С Михеем мы были друзьями. Жили по соседству, вместе набивали синяки в дворовых драках, знакомились с хорошенькими гимназистками и грезили грёзами юности. Время от времени Михей из озорного любопытства промышлял фарцовкой – отсюда знание трёх языков: родного, купеческого английского (чейнч) и немного турмалайского (пурукуми ё?). Он был весёлым и неунывающим, с ним рядом делалось легко. Стучал, правда, по барабанам так себе, – но дружба перевешивала.
– В человеке есть пробелы и пустоты, – сказал он мне однажды таким тоном, каким извещают о недавно обретённой истине.
Мы с ним сидели в очереди к стоматологу. Михею надо было ставить пломбу, мой долг заключался в том, чтобы быть рядом и воодушевлять.
Я уточнил:
– Как в решете? Или в дырявом зубе?
Усилие мысли прочертило складочку между его бровей.
– Нет. Это такой особенный дефект конструкции, невидный, незаметный глазу. Он жизнь нашу делает забавной.
– Ты говоришь, что человек несовершенен и этим интересен?
– В общем, да.
Подобные глубины мысли в те годы никого не удивляли.
Мы были юны, доверчивы и беззащитны перед подувшими над задремавшим во льдах материализма отечеством эзотерическими веяниями, которые на все лады сулили за туманами своих доктрин дорогу к просветлению. Многие тогда получили воспаление рассудка.
– Понимаешь, – дыхание Михея коснулось моего лица, – будь человек полон, как стеклянный колобок, он был бы завершён, достаточен.
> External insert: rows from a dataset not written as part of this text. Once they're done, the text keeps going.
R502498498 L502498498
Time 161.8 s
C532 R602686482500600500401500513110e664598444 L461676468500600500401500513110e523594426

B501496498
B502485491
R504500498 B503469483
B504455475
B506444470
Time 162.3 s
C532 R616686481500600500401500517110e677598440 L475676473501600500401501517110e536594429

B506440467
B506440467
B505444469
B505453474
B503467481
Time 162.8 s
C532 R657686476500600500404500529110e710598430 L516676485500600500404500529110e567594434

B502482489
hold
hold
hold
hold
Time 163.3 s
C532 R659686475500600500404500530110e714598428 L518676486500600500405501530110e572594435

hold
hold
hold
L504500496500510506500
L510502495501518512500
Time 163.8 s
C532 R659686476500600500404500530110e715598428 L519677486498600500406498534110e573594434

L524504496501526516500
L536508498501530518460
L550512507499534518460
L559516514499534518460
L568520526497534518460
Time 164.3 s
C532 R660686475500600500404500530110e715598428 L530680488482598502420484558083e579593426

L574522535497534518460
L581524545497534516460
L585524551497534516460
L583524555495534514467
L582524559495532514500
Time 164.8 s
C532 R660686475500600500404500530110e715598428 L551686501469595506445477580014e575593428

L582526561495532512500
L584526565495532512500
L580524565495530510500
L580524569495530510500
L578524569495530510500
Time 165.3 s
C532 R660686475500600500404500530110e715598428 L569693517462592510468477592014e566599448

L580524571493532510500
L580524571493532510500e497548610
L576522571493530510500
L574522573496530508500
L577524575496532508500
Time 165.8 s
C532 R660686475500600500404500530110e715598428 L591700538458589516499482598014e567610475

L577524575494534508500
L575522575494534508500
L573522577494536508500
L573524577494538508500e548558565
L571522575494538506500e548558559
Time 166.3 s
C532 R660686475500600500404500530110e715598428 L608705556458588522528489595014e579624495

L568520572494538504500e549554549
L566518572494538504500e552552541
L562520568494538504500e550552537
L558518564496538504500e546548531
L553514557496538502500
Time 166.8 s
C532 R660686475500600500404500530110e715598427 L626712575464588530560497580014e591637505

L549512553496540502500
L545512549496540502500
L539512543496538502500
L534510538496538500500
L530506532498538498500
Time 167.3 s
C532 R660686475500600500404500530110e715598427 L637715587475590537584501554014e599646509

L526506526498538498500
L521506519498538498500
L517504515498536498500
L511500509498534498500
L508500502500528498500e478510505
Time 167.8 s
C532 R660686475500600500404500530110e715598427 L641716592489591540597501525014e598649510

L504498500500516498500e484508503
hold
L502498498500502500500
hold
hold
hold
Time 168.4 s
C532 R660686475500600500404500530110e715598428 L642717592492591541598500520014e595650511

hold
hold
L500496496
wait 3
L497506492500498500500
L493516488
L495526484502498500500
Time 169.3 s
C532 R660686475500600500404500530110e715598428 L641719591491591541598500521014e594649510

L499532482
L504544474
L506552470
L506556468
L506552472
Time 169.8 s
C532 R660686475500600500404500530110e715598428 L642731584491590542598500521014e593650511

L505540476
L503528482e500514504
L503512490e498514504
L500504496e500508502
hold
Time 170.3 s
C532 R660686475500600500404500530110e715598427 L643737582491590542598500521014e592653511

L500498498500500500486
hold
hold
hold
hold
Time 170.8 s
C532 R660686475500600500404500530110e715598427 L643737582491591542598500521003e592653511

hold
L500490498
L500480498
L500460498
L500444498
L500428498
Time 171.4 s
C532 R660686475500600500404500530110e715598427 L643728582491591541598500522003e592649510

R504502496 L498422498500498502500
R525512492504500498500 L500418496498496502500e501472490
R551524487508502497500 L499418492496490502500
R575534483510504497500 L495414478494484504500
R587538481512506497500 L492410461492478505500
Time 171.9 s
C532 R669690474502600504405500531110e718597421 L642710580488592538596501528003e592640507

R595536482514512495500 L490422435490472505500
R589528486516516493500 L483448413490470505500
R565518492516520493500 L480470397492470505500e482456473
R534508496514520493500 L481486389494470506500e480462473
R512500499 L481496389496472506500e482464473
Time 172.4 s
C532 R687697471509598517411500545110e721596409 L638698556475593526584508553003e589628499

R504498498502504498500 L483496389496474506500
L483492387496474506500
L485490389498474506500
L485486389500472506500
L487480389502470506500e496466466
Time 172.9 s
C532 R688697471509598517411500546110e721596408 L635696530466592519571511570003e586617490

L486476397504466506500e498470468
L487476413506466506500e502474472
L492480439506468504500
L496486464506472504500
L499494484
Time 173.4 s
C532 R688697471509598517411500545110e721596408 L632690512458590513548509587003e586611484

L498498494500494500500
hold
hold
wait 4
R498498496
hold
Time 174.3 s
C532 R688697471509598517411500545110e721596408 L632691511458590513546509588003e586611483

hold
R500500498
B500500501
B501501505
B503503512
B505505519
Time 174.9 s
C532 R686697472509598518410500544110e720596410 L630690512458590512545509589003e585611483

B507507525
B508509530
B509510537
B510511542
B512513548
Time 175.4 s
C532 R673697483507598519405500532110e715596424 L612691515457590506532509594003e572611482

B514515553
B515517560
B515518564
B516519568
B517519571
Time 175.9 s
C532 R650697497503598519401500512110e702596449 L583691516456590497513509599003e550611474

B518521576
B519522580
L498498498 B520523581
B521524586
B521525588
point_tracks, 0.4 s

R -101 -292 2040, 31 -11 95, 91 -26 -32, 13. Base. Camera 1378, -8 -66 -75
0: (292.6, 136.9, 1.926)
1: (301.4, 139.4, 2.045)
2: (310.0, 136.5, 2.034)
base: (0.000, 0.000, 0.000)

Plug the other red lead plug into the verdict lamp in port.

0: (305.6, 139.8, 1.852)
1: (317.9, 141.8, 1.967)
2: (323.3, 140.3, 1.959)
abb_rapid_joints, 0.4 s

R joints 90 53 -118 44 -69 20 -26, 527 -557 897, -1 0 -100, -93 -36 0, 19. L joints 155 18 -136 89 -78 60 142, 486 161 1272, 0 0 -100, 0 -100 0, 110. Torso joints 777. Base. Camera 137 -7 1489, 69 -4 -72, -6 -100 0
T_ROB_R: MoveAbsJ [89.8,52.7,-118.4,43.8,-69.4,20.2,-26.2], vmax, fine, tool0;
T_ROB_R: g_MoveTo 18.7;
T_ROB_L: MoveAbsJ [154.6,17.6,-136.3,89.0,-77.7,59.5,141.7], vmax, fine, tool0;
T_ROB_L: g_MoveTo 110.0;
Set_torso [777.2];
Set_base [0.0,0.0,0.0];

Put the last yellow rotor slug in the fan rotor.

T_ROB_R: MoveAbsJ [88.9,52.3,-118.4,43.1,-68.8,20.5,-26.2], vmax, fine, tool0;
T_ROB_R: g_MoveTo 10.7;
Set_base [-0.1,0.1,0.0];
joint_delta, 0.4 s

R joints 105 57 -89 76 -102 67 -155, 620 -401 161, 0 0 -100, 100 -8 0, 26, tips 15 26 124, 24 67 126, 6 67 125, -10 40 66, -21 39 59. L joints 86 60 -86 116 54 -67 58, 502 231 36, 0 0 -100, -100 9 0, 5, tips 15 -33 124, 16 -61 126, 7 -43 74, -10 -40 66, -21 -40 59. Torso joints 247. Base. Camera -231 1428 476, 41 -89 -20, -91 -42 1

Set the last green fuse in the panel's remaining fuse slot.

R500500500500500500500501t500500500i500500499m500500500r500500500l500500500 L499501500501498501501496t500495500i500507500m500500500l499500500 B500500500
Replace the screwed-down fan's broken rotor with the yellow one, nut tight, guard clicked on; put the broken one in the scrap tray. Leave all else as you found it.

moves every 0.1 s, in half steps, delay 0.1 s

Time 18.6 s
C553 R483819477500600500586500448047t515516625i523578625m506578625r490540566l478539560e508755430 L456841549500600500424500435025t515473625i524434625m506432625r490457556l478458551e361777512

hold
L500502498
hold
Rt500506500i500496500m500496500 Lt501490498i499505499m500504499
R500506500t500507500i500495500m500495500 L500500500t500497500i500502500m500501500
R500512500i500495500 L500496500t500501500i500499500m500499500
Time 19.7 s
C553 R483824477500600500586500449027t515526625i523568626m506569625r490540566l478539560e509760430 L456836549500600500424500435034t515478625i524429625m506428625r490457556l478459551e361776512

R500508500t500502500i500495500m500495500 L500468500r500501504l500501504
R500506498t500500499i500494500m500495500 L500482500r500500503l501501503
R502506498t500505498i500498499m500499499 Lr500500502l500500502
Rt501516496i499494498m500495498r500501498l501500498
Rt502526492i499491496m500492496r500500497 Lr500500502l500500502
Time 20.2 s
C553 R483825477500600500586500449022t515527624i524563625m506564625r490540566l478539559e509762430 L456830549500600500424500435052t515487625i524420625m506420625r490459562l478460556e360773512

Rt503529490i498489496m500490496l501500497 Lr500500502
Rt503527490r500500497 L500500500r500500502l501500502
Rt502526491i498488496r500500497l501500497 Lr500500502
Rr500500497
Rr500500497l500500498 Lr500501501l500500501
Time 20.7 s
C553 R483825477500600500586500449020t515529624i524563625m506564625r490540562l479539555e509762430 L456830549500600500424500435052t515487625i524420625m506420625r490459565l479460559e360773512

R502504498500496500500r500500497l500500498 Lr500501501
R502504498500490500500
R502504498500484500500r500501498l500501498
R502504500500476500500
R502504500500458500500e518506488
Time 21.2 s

А так у нас есть счастье дружбы и общения.
Машинально подавшись назад, я восстановил область приватности.
– Стеклянный колобок, – сказал я, представляя при этом в мыслях вовсе не стеклянный, а бильярдный шар, тоже гладкий, без изъянов.
– Да! – Михей радостно оживился и кивнул. – Будь мы тверды, круглы и монолитны, не будь в нас впадин и пустот, мы перестали бы нуждаться друг в друге, встречаться, разговаривать. Мне было бы некуда тебя вместить!
Невольно пришёл на память древний грек – тот самый, что рассказал и про пещеру. Устами своего героя, известного комедиографа, он утверждал, что любовь – это полное совпадение вмятин угнетенного своим несовершенством существа с буграми избранницы и наоборот.
– Но может статься, – предостерёг я, – пустоты эти углядит голодный дух. Целая свора голодных духов. И они войдут в тебя, как данайцы в Трою.
– И что? – Уголёк притух в бледных, точно голубоватый прах, глазах Михея.
– Ничего. Ворвутся и понесут по кочкам. И – хана.
Михей страдальчески погладил щёку, за которой ждал экзекуции дырявый зуб. Однако, помимо грядущей нервотрёпки с зубом, бояться ему было нечего – в лакуне его щербатого колобка надёжно стояла пломба дружбы. Ведь наши близкие, наши друзья и в самом деле одаривают нас тем, в чём мы испытываем недостаток – в этом суть привязанности.
– Не дрейфь, – ободрил я взгрустнувшего Михея. – Голодные духи – это крайний случай. Обычно пустоты заполняет телевизор, водка, Харе Кришна, здоровый образ жизни или тяжёлый металл.